As searches for the Higgs continued without yielding any results,
accelerators began to push closer and closer to the theoretical upper
limit on the mass of the lightest Higgs boson in supersymmetric
theories. The value was something like 135 times the mass of the
proton, with details to some extent depending on the model. If the
Higgs could have been ruled out up to that scale, it would have
suggested all the hype about supersymmetry was just that.
Well, things turned out differently. The Higgs that was observed
at the LHC has a mass about 125 times the mass of the proton.
Perhaps a grand synthesis was within reach.

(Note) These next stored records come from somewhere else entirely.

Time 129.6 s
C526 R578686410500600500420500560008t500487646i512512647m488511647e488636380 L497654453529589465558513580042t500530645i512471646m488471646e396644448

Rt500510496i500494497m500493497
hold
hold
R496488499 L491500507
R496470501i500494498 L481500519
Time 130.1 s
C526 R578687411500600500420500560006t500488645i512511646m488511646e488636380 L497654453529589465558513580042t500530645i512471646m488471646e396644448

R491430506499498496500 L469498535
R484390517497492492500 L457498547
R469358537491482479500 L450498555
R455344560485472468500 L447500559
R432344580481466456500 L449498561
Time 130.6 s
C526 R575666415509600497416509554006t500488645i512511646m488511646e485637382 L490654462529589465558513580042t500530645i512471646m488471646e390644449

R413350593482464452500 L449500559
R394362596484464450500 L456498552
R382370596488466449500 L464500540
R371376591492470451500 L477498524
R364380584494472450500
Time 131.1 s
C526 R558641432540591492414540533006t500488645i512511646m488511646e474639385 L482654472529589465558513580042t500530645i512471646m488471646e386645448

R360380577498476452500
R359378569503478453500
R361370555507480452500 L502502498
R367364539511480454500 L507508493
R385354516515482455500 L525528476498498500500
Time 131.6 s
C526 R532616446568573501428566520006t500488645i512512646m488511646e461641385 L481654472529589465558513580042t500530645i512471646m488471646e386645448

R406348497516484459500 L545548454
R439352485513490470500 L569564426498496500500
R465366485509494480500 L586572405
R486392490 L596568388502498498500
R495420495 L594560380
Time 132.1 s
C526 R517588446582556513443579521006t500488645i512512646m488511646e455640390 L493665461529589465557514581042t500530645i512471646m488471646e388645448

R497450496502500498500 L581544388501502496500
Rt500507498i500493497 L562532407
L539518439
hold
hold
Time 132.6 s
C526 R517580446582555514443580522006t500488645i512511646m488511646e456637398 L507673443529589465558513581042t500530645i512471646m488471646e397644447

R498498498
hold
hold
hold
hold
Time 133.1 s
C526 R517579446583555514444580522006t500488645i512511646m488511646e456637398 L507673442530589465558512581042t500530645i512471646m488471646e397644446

The answer at present is . . . not so clear. The signatures of new
supersymmetric partners of ordinary particles should be so striking
at the LHC, if they exist, that many of us thought that the LHC had a
much greater chance of discovering supersymmetry than it did of
discovering the Higgs. It didn’t turn out that way. Following three
years of LHC runs, there are no signs whatsoever. The situation is
already beginning to look uncomfortable. The lower limits that can
now be placed on the masses of supersymmetric partners of ordinary
matter are getting higher. If they get too high, then the
supersymmetry-breaking scale would no longer be close to the
electroweak scale, and many of the attractive features of
supersymmetry breaking for resolving the hierarchy problem would
go away.
But the situation is not yet hopeless, and the LHC has been turned
on again, this time at higher energy. It could be that, in the year
between the time I write these words and the book going into its
tenth printing, supersymmetric particles will be discovered.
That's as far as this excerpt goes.